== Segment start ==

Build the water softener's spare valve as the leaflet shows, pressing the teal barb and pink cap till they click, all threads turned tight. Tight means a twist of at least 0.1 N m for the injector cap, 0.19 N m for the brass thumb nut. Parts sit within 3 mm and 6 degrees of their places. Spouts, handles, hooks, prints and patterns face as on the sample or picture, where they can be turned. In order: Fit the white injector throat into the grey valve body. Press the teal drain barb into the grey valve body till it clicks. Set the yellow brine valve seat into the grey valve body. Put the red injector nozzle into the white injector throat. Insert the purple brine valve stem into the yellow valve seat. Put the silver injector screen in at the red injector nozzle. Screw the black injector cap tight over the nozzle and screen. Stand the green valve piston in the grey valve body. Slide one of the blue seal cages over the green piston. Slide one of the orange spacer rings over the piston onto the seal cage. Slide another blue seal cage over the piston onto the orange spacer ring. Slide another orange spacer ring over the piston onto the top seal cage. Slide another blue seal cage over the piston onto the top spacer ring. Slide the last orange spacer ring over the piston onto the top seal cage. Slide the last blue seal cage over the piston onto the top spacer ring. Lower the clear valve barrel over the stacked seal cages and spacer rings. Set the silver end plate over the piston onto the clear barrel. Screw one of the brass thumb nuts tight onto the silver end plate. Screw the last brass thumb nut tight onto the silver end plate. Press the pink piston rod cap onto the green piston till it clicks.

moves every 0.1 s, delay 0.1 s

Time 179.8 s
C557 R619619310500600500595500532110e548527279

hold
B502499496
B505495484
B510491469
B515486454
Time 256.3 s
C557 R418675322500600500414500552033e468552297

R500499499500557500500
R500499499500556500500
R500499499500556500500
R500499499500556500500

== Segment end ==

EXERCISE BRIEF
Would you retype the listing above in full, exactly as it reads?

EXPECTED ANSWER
Build the water softener's spare valve as the leaflet shows, pressing the teal barb and pink cap till they click, all threads turned tight. Tight means a twist of at least 0.1 N m for the injector cap, 0.19 N m for the brass thumb nut. Parts sit within 3 mm and 6 degrees of their places. Spouts, handles, hooks, prints and patterns face as on the sample or picture, where they can be turned. In order: Fit the white injector throat into the grey valve body. Press the teal drain barb into the grey valve body till it clicks. Set the yellow brine valve seat into the grey valve body. Put the red injector nozzle into the white injector throat. Insert the purple brine valve stem into the yellow valve seat. Put the silver injector screen in at the red injector nozzle. Screw the black injector cap tight over the nozzle and screen. Stand the green valve piston in the grey valve body. Slide one of the blue seal cages over the green piston. Slide one of the orange spacer rings over the piston onto the seal cage. Slide another blue seal cage over the piston onto the orange spacer ring. Slide another orange spacer ring over the piston onto the top seal cage. Slide another blue seal cage over the piston onto the top spacer ring. Slide the last orange spacer ring over the piston onto the top seal cage. Slide the last blue seal cage over the piston onto the top spacer ring. Lower the clear valve barrel over the stacked seal cages and spacer rings. Set the silver end plate over the piston onto the clear barrel. Screw one of the brass thumb nuts tight onto the silver end plate. Screw the last brass thumb nut tight onto the silver end plate. Press the pink piston rod cap onto the green piston till it clicks.

moves every 0.1 s, delay 0.1 s

Time 179.8 s
C557 R619619310500600500595500532110e548527279

hold
B502499496
B505495484
B510491469
B515486454
Time 256.3 s
C557 R418675322500600500414500552033e468552297

R500499499500557500500
R500499499500556500500
R500499499500556500500
R500499499500556500500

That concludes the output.